|
Otóż nie, wędkarz ma jak najbardziej prawo wypowiadać się. Może akurat użyje takich argumentów i będzie na tyle wiarygodny i przekonywujący, że jakaś część wędkarzy zaprzestanie krwawych łowów i będzie uganiała się za rybami z aparatem fotograficznym lub kamerą podwodną. Zresztą i w tej chwili są tacy bezkrwawi łowcy.
Osobiście od dłuższego czasu usiłuję swojemu koledze wytłumaczyć, żeby nie chodził tak często do burdeli, a raczej zajął się własną żoną, bo mu przecież lekarz zalecił, żeby się za mocno nie podniecał z uwagi na chorobę serca. W ostateczności, polecam mu periodyki i filmy porno. On jest jednak uparty, gdyż twierdzi, ze nic tak nie oddaje atmosfery płatnego sexu. Te jęki, krzyki i orgazmy, nawet jeżeli są udawane. :)
Dobrze to ujales.
Ale wszystko powinno byc z umiarem.
Kiedys nawet mialem zgode zarzadu klubu i straznikow na umieszczanie zdalnie sterowanych zakamuflowanych kamer pod woda w miejscowkach ladnych sztuk i nagrywanie ich na laptopie podczas brania.

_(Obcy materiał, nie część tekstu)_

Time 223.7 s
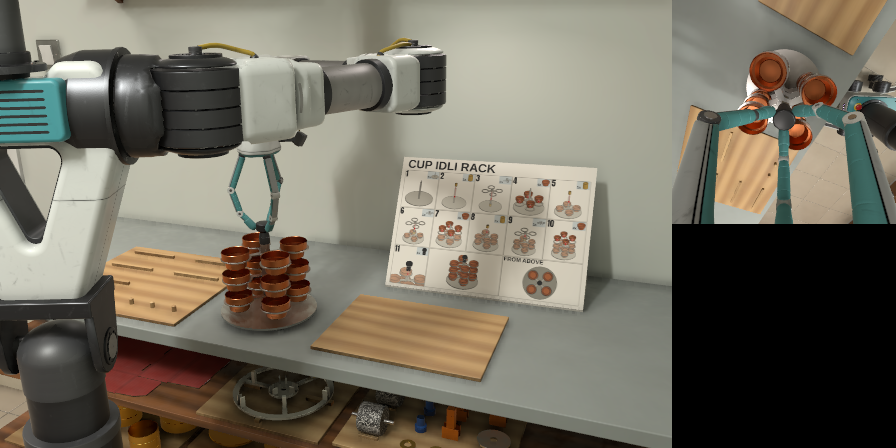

Niestety niewiele z tego wyszlo, bo nie znalazlem wedkarza ktory by zechcial lowic w tym czasie gdy mialem czas nagrywac, gdyz wymagalo to jednoczesnego strowania kamera i wedkowania.
Moim zdaniem nie powinno byc stref czysto no kill tylko restrykcje ilosciowe zabieranej ryby, a dokladniej to nie dzienny limit, ale takze miesieczny i roczny.
Jesli cena skladki rocznej to wartosc np. 30 szt ryb, to taki powinien byc limit roczny i podzielony na miesiace poza okresem ochronnym. Np. max. 4 dziennie, ale nie wiecej niz 8 w danym miesiacu i nie wiecej niz 30 w roku.
Jesli ktos potrzebuje zabierac wiecej powinien wykupic dodatkowa licencje.
Ci co nie zabijaja ryb przyczynia sie do zwiekszenia ilosciowego i jakosciowego ryb w wodach, a ci co zabieraja, nie zezra ryb innym, tym ktorzy wypuszczaja.
Tu tez dochodzi wlasnie sprawa etyki i zabijania. Bardzo czesto podczas polowow no kil trafia sie "uszkodzona" ryba ktora ma male szanse na przetrwanie i mozna by wtedy bez konfliktu z przepisami zabic, aby sie nie meczyla i dla wielu byla by to ryba w ramach limitu.